OK , I 'll follow current rule . For a system the concept should be consistent at least
And another thing is, that some caches are not remote services. The cache could be local memory.
Should we analysis local span for local memory cache such as guava-cache ?
Yes, we should, and we should provide a format rule to difference local and remote caches.
The new config look like this :
agent-analyzer:
#......
virtualService:
database:
slowAccessThreshold: ${SW_VIRTUAL_DB_SLOW_THRESHOLD:default:200,mongodb:100}
maxSlowStatementLength: ${SW_VIRTUAL_DB_SLOW_MAX_LENGTH:default:200,mongodb:100}
cache:
slowAccessThreshold: ${SW_VIRTUAL_CACHE_SLOW_THRESHOLD:default:80,redis:30}
maxSlowStatementLength: ${SW_VIRTUAL_CACHE_SLOW_MAX_LENGTH:default:200,redis:100}
enableLocal: false # This term define whether analysis local cache such as Guave-Cache ,Ecache
Do you have any suggestion?
Does the kernal support this kind of structure? I remember only 3 levels supported.
Yes , only 3 levels supported , I'll reorganize this config ,
agent-analyzer:
selector: ${SW_AGENT_ANALYZER:default}
default:
# .....
databaseSlowAccessThreshold: ${SW_VIRTUAL_DB_SLOW_THRESHOLD:default:200,mongodb:100}
databaseMaxSlowStatementLength: ${SW_VIRTUAL_DB_SLOW_MAX_LENGTH:default:200,mongodb:100}
cacheSlowAccessThreshold: ${SW_VIRTUAL_CACHE_SLOW_THRESHOLD:default:80,redis:30}
cacheMaxSlowStatementLength: ${SW_VIRTUAL_CACHE_SLOW_MAX_LENGTH:default:200,redis:100}
analysisLocalCache: false # This term define whether analysis local cache such as Guave-Cache ,Ecache
BTW , I want to modify the kernel for supporting more levels in future
BTW , I want to modify the kernel for supporting more levels in future
The reason we don't recommend more levels is that, nested YAML file is very hard to be controlled through system env variables, which are the key parts of how helm/operator(cloud-native) components control the OAP behaviors in the setup stage.
cacheMaxSlowStatementLength: ${SW_VIRTUAL_CACHE_SLOW_MAX_LENGTH:default:200,redis:100}
Is this necessary?
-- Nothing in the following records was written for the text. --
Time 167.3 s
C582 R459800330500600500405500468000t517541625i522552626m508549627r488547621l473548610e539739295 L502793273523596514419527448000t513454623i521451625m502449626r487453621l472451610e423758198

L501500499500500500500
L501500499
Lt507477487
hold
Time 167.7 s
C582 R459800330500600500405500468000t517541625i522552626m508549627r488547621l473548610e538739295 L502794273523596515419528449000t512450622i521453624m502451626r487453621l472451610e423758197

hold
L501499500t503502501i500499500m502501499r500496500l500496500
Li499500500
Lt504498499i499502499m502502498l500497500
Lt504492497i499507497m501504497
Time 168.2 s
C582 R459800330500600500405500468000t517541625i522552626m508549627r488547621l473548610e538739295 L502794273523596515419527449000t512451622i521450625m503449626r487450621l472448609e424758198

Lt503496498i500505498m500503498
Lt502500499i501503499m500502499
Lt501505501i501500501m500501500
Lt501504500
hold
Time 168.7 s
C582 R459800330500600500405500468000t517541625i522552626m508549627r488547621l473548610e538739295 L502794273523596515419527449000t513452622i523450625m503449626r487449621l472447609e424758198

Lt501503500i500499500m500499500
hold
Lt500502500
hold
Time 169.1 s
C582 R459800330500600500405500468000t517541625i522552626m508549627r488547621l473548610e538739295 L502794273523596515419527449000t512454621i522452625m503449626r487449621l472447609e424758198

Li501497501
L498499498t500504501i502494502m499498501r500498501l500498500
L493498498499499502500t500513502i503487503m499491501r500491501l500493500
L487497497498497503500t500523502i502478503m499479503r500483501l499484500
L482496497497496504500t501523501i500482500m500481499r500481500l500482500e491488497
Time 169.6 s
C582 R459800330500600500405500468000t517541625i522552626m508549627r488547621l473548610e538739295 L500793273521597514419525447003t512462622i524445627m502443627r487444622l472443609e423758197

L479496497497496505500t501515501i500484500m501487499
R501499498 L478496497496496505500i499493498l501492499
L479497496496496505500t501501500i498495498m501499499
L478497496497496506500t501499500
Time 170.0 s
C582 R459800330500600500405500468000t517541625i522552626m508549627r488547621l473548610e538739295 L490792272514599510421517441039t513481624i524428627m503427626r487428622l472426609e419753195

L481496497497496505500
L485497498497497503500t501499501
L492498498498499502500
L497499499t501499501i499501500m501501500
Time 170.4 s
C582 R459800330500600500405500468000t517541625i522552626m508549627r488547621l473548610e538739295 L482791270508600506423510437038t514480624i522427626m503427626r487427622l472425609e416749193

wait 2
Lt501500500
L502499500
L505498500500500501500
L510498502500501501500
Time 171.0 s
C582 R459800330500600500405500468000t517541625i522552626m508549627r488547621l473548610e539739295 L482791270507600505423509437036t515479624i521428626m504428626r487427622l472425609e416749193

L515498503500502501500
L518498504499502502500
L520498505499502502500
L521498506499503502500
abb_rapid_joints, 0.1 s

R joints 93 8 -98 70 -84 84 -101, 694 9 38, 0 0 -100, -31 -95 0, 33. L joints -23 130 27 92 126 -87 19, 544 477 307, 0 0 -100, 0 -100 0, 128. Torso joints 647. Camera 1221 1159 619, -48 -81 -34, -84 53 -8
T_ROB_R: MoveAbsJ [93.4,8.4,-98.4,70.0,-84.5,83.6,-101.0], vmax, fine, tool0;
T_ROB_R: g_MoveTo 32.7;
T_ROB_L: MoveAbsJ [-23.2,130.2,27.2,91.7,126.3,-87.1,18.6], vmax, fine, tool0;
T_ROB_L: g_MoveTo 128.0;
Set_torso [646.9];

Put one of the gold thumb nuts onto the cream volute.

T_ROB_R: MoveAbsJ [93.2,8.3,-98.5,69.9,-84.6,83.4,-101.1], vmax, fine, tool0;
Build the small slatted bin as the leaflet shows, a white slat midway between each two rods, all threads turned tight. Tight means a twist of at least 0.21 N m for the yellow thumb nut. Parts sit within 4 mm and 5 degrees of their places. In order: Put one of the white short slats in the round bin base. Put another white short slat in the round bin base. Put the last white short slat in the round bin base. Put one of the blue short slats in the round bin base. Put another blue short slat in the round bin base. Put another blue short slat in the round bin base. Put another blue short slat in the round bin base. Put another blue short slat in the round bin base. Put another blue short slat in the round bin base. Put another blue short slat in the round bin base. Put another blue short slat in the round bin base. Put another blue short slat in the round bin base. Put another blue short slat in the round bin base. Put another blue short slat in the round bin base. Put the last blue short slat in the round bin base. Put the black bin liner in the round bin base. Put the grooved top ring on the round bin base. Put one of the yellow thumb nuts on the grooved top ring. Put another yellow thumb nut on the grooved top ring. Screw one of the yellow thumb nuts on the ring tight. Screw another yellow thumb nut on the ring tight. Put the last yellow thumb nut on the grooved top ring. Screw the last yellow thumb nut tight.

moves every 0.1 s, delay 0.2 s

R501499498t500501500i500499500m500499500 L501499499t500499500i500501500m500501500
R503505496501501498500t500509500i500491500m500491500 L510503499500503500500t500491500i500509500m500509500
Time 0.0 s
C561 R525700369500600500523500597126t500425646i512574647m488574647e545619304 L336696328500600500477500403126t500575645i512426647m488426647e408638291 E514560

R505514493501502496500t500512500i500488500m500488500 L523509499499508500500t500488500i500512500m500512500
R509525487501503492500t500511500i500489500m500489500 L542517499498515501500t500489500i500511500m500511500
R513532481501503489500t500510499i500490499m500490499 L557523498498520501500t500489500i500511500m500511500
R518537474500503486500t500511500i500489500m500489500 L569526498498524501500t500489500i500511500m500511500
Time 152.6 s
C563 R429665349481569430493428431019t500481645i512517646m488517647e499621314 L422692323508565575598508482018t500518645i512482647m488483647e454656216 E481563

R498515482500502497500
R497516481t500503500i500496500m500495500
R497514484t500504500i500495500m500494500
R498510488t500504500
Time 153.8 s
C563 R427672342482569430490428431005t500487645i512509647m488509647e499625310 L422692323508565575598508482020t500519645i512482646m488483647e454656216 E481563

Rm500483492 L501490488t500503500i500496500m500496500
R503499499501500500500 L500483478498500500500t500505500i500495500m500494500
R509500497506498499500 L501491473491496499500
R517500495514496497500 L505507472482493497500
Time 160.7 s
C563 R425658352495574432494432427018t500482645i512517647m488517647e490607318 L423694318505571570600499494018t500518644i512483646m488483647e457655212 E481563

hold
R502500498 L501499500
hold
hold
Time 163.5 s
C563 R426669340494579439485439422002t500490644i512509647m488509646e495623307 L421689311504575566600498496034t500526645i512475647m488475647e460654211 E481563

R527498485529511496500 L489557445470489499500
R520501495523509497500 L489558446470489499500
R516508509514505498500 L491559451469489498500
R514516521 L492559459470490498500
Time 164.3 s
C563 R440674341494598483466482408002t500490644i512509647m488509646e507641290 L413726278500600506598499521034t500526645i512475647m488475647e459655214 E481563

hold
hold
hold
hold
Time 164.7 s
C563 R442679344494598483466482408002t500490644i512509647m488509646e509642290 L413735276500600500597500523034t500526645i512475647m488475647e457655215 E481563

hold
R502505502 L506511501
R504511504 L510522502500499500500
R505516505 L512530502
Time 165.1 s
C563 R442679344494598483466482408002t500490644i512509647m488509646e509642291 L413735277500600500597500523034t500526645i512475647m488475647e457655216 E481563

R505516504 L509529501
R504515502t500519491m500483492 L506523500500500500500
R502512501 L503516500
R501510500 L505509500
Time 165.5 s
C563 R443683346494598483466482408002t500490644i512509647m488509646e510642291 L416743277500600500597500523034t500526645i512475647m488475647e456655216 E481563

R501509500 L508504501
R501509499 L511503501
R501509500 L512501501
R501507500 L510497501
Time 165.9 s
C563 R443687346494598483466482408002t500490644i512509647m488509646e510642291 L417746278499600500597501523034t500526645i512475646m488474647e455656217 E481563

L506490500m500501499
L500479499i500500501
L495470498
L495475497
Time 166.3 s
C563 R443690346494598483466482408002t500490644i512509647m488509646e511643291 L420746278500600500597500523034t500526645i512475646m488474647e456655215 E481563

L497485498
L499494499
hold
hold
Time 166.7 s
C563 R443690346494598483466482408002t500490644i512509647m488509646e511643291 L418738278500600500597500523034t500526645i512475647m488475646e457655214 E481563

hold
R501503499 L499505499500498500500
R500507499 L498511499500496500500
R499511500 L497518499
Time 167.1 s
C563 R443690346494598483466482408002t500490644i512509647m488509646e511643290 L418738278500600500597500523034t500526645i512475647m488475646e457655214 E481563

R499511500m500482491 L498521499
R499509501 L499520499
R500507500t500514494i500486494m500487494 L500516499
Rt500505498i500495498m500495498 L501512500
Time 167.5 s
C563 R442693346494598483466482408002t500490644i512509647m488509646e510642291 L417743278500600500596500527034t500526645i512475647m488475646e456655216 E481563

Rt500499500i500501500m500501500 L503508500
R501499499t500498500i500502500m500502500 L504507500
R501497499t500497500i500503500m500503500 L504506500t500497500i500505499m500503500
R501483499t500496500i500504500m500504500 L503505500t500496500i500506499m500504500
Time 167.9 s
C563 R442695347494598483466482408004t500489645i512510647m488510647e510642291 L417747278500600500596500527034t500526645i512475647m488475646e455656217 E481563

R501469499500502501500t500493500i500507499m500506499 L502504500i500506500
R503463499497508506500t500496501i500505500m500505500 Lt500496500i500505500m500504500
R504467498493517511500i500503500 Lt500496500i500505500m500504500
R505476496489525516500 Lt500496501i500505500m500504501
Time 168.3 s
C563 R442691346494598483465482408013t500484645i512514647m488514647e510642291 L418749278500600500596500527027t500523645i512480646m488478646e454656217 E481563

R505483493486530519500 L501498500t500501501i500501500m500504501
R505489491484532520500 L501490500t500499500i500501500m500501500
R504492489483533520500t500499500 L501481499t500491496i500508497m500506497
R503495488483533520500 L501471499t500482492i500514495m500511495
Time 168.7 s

What kinds of statements we could get? Could you provide an example? Such as in Redis case, if this statement doesn't include key
, then mostly, it is pointless.
And for cache, put
usually is much slower than read
. Threshold should be separated for read/write or general operation.
if this statement doesn't include
key
Yes, sometimes we couldn't get the key from cache plugin , we could show slow command in UI at least . It's better than noting . jedis-4.x -plugin :
- {key: db.statement, value: HSET a}
- {key: db.statement, value: SET key}
- {key: db.statement, value: XADD abc}
- {key: db.statement, value: XREAD} # only command , no key !!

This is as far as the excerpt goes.